Keep in mind that during many parts of speech like sibilance ('s', 't', etc) there is no tone, just noise. It will need to be pretty intelligent.
Hope that sets you in the right general direction.
Note: if the two voices are simultaneous and you want to separate them cleanly, then this won't help you. I don't believe anyone alive has solved such a problem.
I think this is already possible. I just started taking an on-line course on Machine Learning by Stanford University with professor Andrew Ng, and during the first lecture he shows a demo where an audio recording of two overlapping voices is processed and the individual voices extracted (the same with music in the background and a person speaking).

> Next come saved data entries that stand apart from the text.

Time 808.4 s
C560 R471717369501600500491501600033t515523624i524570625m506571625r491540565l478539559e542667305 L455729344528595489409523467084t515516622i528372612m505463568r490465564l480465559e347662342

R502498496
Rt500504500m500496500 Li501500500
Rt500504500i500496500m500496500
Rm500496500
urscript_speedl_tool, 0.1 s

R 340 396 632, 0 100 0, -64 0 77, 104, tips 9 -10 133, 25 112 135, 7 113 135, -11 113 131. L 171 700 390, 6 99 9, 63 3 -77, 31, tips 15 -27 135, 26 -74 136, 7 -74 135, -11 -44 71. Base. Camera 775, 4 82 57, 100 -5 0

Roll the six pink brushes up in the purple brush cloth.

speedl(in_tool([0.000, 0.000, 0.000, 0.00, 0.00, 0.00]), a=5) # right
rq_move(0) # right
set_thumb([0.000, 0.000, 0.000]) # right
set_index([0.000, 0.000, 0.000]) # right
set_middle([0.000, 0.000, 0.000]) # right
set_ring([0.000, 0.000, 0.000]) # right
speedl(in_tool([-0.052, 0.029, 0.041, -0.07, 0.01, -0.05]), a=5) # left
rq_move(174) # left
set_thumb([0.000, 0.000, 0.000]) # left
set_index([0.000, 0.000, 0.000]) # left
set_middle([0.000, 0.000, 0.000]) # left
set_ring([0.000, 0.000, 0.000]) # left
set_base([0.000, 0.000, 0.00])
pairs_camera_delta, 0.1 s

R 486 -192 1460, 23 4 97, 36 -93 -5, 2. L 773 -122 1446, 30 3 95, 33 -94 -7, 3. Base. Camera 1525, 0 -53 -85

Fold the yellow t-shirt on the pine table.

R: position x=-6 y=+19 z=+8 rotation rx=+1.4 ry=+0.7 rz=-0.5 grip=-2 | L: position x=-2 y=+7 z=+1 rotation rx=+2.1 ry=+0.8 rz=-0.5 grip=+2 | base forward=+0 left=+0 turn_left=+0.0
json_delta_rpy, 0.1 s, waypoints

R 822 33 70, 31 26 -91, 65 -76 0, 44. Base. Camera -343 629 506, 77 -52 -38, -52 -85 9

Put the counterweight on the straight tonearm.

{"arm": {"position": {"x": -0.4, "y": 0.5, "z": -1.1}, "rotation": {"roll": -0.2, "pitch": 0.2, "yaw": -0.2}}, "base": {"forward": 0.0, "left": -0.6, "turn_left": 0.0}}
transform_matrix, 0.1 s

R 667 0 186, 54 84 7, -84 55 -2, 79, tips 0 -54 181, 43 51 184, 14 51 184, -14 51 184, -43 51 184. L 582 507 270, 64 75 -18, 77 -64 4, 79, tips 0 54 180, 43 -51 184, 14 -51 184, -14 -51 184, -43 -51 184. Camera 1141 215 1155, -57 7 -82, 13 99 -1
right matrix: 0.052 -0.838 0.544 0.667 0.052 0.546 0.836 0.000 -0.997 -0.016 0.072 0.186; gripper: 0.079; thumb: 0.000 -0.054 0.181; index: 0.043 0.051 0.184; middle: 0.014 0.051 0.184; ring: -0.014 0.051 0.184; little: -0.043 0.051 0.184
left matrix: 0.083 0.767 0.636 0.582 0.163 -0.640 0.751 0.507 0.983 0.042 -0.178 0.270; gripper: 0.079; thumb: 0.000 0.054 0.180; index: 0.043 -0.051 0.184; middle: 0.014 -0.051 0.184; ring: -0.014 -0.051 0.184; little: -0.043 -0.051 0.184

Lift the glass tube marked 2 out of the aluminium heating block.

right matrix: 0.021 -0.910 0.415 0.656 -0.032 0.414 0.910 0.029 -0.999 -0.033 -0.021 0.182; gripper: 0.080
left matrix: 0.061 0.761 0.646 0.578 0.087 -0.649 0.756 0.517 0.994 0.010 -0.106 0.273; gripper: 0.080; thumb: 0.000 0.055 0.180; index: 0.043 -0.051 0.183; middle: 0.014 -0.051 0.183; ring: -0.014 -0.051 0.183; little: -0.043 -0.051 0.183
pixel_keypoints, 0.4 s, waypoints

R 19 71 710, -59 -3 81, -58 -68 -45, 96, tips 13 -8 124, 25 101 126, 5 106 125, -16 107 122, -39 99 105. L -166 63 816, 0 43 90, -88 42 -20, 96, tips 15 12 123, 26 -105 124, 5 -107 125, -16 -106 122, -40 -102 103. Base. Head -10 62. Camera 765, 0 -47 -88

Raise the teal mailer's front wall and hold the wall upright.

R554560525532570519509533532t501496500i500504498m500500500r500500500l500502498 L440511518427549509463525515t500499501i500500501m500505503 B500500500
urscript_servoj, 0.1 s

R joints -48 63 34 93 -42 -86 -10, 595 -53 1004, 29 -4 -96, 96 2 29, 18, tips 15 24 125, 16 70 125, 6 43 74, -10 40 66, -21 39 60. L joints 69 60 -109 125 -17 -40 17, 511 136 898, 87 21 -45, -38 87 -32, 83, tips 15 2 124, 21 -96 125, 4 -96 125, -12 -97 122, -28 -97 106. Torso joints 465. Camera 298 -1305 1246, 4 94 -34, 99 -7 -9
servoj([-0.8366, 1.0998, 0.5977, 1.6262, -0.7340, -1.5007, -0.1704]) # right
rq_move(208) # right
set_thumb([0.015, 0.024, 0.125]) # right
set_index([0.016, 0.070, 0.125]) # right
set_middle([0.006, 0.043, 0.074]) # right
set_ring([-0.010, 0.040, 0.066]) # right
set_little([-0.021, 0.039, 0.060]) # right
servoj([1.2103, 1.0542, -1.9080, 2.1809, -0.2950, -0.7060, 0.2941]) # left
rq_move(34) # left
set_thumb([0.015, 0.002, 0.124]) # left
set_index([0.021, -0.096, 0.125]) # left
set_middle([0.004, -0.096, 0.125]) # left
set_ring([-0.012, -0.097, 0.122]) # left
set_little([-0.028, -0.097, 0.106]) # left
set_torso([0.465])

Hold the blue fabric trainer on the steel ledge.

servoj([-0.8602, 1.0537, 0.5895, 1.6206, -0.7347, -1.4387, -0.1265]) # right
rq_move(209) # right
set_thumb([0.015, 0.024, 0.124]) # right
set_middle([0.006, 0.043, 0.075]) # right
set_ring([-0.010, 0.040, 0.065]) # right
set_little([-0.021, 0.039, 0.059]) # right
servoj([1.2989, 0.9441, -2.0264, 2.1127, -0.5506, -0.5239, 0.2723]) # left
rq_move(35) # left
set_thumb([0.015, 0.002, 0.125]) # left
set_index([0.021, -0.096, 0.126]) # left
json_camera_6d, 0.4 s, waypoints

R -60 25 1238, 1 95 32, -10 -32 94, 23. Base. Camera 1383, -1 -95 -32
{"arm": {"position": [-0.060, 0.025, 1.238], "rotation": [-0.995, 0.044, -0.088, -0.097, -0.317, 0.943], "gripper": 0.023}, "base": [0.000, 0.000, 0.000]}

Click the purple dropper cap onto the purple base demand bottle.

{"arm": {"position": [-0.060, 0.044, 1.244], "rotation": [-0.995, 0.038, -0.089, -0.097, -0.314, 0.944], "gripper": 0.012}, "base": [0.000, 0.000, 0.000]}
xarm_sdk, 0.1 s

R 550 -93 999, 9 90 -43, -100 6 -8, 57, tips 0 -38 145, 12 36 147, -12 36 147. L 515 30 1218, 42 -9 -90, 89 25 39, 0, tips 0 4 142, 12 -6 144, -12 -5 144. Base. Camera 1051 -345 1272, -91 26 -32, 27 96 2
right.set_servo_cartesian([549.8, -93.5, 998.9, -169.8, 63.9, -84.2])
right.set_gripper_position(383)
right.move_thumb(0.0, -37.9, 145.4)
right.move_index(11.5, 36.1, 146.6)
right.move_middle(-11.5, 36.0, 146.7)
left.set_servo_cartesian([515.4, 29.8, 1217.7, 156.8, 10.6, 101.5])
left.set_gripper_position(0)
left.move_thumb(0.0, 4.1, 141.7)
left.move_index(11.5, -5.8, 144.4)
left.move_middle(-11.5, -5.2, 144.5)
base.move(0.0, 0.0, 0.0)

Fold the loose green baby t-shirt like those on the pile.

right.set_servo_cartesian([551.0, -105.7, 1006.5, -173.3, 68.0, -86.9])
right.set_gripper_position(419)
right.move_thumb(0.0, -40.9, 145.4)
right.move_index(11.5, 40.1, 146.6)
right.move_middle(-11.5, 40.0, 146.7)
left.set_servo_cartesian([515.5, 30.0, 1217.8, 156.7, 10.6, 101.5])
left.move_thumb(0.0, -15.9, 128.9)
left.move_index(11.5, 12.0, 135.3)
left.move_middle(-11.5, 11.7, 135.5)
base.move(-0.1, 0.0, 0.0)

Apparently it uses an unsupervised learning algorithm that allows it to extract the two underlying patterns. You may want to look into that course (there's one version of the course here: http://www.academicearth.org/courses/machine-learning)
One such tool that makes this possible is LIUM spkdiarization. Written in Java and available under GPL, it is a speech recognition tool and uses statistical models for male, female and child. Luckily for you, the models are provided and you can use it without having to tag the recordings and train the models.
See the scripting page of the LIUM wiki for examples, search in page for "gender".
I would start by saying this is impossible. Speech recognition is really, really hard.
You're not clear in your question - are the voices overlapping? If so, splitting them up will be absurdly difficult.
If they are separate, your more likely bet is to have a large set of samples of male and female voices, and look for common characteristics (and a way to programmatically identify them). If the samples aren't recorded cleanly (if they have background noise), things get even more complicated.
You may get away with an average tone - male voices are generally deeper than female..
What you are asking is one hell of a task. thomasrutter wrote some "pointers" how to do it - but, i guess the algorithm would have to be really really robust if you would wish to use it everywhere (in all sorts of music (with singing of course)). Maybe it would be better/easier to start with separating (spliting) a single instrument sample from the song.